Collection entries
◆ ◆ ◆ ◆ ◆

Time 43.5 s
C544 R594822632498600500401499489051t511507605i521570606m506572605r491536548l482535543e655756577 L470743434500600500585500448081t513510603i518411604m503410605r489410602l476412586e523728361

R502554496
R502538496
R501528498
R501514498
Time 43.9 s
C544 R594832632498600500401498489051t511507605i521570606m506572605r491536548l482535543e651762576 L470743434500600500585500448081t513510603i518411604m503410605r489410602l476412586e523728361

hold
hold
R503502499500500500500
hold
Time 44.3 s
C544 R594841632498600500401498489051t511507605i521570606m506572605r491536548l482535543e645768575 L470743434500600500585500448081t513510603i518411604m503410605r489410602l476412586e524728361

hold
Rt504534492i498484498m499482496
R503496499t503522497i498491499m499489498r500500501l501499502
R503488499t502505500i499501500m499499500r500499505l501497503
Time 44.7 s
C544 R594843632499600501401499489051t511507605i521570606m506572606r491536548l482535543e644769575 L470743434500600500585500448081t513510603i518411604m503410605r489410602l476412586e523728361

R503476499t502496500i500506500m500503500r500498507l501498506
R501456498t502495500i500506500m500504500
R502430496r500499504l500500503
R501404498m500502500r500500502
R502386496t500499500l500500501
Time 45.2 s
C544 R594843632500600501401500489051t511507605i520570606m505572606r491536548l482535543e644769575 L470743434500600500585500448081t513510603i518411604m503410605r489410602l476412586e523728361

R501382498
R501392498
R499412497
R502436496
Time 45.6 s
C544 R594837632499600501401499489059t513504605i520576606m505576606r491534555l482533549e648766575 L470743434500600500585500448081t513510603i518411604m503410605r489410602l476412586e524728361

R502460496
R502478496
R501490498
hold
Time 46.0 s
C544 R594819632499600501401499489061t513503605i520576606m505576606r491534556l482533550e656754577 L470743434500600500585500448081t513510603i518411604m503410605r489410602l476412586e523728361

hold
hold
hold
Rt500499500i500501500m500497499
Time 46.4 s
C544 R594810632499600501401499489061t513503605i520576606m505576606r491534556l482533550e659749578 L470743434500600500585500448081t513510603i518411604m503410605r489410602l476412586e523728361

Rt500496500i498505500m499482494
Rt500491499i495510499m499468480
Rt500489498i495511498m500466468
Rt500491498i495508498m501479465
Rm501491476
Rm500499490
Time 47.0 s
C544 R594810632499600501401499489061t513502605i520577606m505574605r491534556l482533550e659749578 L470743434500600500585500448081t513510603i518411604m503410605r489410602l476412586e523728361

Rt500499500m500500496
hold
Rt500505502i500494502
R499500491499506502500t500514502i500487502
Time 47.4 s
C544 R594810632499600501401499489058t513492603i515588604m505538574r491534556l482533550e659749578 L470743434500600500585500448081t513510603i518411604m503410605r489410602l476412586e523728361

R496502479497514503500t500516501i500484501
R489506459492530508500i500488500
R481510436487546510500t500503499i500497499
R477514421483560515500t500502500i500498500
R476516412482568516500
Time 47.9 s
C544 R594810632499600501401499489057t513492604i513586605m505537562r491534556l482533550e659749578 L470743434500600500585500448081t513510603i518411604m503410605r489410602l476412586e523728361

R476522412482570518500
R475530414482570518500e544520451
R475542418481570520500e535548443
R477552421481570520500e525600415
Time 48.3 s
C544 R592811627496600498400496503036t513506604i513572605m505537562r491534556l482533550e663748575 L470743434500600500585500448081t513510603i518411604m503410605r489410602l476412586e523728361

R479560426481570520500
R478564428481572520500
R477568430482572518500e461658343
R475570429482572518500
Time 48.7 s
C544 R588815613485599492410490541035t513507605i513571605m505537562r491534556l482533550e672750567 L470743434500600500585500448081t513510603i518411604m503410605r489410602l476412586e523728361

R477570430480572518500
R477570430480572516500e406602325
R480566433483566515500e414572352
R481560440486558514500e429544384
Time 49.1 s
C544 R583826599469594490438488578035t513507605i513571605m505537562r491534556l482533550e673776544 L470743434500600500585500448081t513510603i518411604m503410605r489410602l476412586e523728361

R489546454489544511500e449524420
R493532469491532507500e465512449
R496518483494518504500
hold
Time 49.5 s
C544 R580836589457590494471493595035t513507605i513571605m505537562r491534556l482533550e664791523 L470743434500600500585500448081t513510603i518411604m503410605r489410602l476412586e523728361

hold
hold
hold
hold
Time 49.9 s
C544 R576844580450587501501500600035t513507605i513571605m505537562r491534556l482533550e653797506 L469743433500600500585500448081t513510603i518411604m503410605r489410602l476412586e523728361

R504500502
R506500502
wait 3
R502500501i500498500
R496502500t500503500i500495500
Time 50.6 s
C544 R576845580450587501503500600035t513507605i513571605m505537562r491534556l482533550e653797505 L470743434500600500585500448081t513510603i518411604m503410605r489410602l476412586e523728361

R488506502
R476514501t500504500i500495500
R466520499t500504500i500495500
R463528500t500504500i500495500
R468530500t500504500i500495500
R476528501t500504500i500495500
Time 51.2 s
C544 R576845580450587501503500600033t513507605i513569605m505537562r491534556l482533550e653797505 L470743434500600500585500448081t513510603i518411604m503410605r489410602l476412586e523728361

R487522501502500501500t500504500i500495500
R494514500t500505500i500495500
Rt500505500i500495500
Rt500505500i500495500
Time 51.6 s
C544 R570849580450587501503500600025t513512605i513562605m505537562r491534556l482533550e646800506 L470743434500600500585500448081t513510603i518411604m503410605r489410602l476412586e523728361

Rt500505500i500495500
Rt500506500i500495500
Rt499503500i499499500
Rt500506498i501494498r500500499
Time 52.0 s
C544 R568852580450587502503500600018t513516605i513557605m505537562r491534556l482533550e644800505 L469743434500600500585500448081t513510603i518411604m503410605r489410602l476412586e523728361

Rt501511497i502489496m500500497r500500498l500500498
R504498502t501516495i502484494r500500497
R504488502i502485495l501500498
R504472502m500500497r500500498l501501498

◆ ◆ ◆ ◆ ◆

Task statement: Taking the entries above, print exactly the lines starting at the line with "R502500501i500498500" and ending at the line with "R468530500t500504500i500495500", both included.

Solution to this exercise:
R502500501i500498500
R496502500t500503500i500495500
Time 50.6 s
C544 R576845580450587501503500600035t513507605i513571605m505537562r491534556l482533550e653797505 L470743434500600500585500448081t513510603i518411604m503410605r489410602l476412586e523728361

R488506502
R476514501t500504500i500495500
R466520499t500504500i500495500
R463528500t500504500i500495500
R468530500t500504500i500495500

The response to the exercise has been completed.